Thanks for checking out my project!




>I do client-side in-memory caching of videos data, only.

This works only if the user does not navigate from and back to your website or refresh the page, but if they do, you make the same api calls all over again. You should set HTTP Cache-Control headers in your response from the server, so that the browser knows that it can serve that data from its cache and does not need to make those requests again. You would then probably not need the client-side in-memory cache at all.

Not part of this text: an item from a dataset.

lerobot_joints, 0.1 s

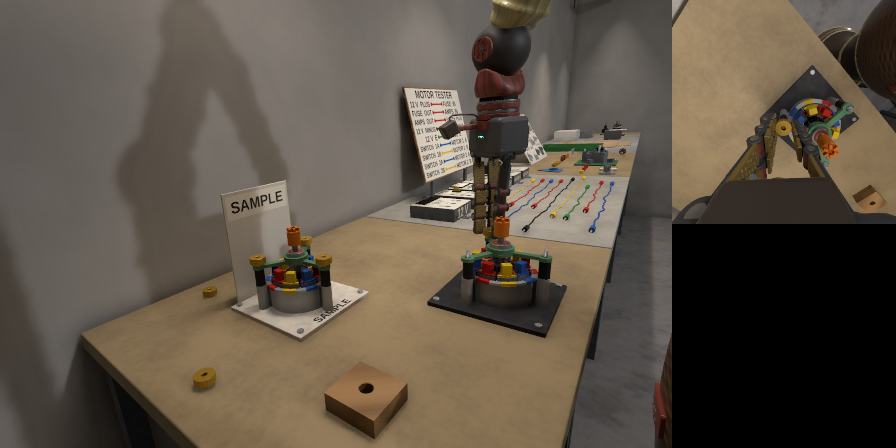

I could do this, but it would introduce other cache invalidation issues. Take this sequence of events, for example:

* The user performs a search, reviews the matches, then closes the browser tab.

* The title or description for one or more of the videos on that YouTube channel are updated.

* 45 minutes later, the user remembers that they wanted to search for something else on that same YouTube channel. They return to VideoMentions Search to perform another search.

If I had sent cache-control headers in the first response telling the browser to cache the results of those HTTP requests, they would not be refetched for subsequent requests and the user would potentially be shown incorrect matches.

By fetching the data fresh whenever the user opens VideoMentions Search in a new browser tab, I guarantee that they're getting correct matches based on the titles, descriptions and spoken words that the videos have at the time the search is performed.

So as it's implemented currently, I'm choosing to take a performance hit in exchange for improved accuracy. And I'm comfortable with that tradeoff since searches seem decently speedy to me when I use the tool.

Thanks for your thoughts, and the alternative client-side caching idea!